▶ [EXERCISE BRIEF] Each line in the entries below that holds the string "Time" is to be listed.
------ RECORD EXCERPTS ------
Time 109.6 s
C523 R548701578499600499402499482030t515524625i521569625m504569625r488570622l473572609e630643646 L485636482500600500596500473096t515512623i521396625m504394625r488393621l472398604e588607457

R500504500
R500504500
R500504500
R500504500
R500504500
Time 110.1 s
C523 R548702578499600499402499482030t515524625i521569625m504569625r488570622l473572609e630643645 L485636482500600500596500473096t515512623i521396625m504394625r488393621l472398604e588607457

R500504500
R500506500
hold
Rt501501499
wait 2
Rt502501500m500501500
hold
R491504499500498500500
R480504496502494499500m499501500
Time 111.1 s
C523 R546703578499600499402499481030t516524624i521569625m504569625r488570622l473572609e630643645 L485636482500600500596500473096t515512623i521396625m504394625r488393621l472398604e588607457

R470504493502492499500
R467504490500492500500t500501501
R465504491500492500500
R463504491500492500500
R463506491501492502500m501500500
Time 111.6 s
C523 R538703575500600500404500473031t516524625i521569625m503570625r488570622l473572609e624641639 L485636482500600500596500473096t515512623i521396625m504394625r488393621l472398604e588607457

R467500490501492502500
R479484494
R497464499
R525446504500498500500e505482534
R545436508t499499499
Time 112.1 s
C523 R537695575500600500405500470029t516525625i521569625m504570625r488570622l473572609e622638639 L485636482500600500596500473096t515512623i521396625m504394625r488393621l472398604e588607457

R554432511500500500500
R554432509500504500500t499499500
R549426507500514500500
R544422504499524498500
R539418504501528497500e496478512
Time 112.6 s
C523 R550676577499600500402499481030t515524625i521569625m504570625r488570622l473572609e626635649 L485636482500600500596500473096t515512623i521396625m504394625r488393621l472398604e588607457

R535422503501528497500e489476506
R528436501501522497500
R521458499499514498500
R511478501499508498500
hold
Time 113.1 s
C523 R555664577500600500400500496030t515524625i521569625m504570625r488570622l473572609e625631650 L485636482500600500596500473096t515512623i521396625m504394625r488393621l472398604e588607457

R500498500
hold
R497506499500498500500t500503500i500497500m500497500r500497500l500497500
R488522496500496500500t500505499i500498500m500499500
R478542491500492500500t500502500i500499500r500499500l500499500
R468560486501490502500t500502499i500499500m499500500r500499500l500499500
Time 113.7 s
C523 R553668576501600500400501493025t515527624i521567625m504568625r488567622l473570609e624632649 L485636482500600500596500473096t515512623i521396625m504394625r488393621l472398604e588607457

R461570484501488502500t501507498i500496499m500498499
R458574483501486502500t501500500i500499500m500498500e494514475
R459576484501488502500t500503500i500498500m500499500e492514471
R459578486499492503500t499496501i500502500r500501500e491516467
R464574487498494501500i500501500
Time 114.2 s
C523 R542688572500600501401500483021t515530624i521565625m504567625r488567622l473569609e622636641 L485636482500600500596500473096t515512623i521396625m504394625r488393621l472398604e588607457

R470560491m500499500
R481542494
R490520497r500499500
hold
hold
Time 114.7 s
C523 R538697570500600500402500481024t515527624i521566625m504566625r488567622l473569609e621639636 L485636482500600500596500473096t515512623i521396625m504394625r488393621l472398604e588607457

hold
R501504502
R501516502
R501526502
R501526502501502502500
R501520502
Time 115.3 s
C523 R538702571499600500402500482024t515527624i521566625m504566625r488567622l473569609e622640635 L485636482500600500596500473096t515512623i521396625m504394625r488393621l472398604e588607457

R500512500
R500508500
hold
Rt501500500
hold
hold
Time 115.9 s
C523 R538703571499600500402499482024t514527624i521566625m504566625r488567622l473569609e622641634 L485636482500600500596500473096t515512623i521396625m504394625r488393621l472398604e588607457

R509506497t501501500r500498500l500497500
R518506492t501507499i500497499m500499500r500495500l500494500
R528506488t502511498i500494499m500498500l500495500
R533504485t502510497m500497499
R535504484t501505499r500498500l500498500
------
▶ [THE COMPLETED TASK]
Time 109.6 s
Time 110.1 s
Time 111.1 s
Time 111.6 s
Time 112.1 s
Time 112.6 s
Time 113.1 s
Time 113.7 s
Time 114.2 s
Time 114.7 s
Time 115.3 s
Time 115.9 s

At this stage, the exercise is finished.